En el Cacarica los acompañantes internacionales observarán la coincidencia entre los megaproyectos agro-industriales de la empresa Multifruits (socio de la multinacional Del Monte) y la deforestación ilegal que realizó la empresa Pizano S.A. años atrás, en uno de los santuarios del paramilitarismo en la región. Por último se recorrerá los trayectos en los que se pretende construir la carretera panamericana. Obra que parece estar aprobada para su construcción en los próximos años, que causará una gran destrucción ambiental y viola igualmente el Convenio 169 de la OIT.
Notas:
[1] La Red Capicua integran: Colectivo Sur Cacarica de Valencia, Colectivo Guadauca de Extremadura, Comisión Intereclesial de Justicia y Paz de Colombia, Comité Oscar Romero de Madrid, Entrepueblos, Ecologistas en Acción, SODEPAZ-Balamil de Valladolid.

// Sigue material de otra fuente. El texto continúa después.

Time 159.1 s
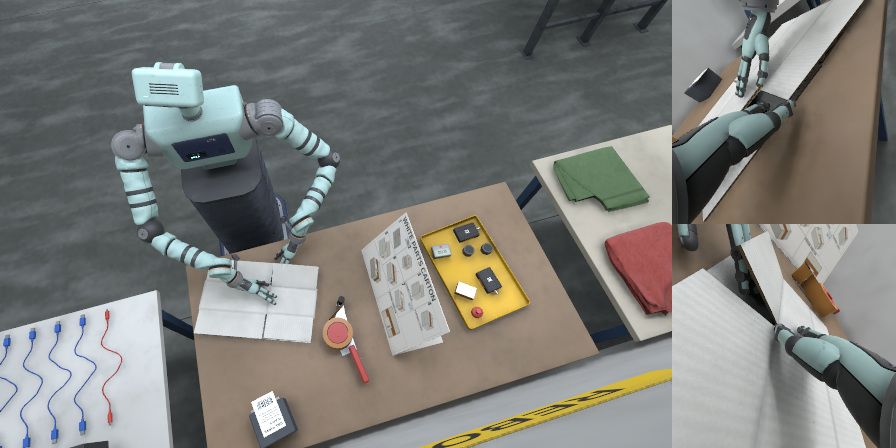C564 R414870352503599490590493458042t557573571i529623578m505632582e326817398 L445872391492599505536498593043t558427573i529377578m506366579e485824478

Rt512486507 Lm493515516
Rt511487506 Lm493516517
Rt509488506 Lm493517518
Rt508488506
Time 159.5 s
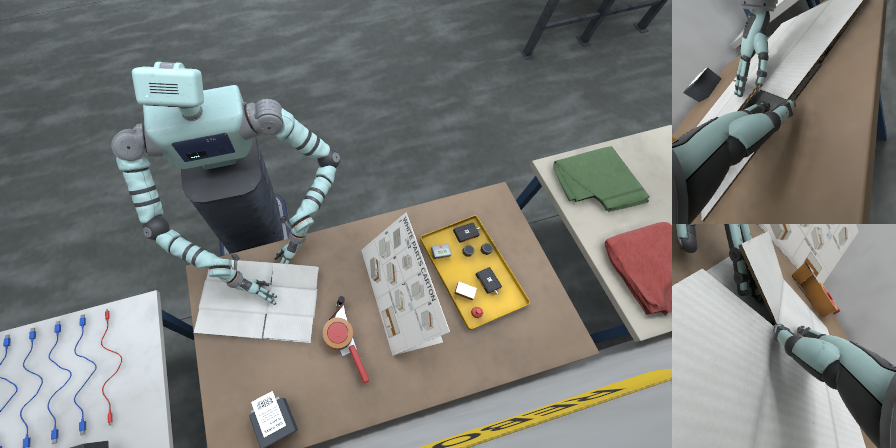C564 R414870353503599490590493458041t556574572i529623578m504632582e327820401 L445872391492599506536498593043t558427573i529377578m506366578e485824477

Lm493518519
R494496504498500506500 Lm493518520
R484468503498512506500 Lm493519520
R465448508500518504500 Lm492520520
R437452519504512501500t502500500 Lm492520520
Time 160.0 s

[2] Informe “Colombia 2002-2006: Situación de Derechos Humanos y Derecho Internacional Humanitario”. www.coljuristas.org
[3] Según el foro «Balance del proceso de desmovilización y reinserción de las AUC» celebrado en Bogotá en 2006, se habían constituido después del proceso de “desmovilización” 43 nuevos grupos paramilitares.
[4] La gira incluye actos y reuniones en Madrid, Barcelona, Valladolid, Paris, Marsella, Bilbao, Asturias y Burgos.

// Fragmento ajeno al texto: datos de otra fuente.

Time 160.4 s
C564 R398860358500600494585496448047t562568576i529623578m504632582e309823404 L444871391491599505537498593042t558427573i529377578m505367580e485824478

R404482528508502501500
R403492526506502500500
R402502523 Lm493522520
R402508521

[5] Después de una década de investigación, “Nunca Más” ha documentado un subregistro de cerca de 41.400 casos de torturas, “desapariciones” forzadas y ejecuciones extrajudiciales. En mayo de 2004, en medio del avance del proceso entre los grupos paramilitares y el Gobierno del presidente Álvaro Uribe Vélez, por iniciativa de un grupo de organizaciones sociales, sindicales, políticas, regionales y de derechos humanos, más de 300 sobrevivientes de genocidio, víctimas y familiares de desaparecidos, asesinados, torturados, desplazados, exiliados y detenidos arbitrariamente, se reunieron en la ciudad de Bogotá en el Primer Encuentro Nacional de Víctimas de Crímenes de Lesa Humanidad y Violaciones a los Derechos Humanos.
[6] Defensoría del Pueblo de Colombia (2006): Informe de seguimiento a la resolución Defensorial No. 39 del 2 de junio de 2005 sobre la Violación de Derechos Humanos por siembra de palma africana en territorios colectivos de Jiguamiandó y Curvaradó”.

- Pintura de los niños habitantes de las comunidades que fueron desplazadas en 1997.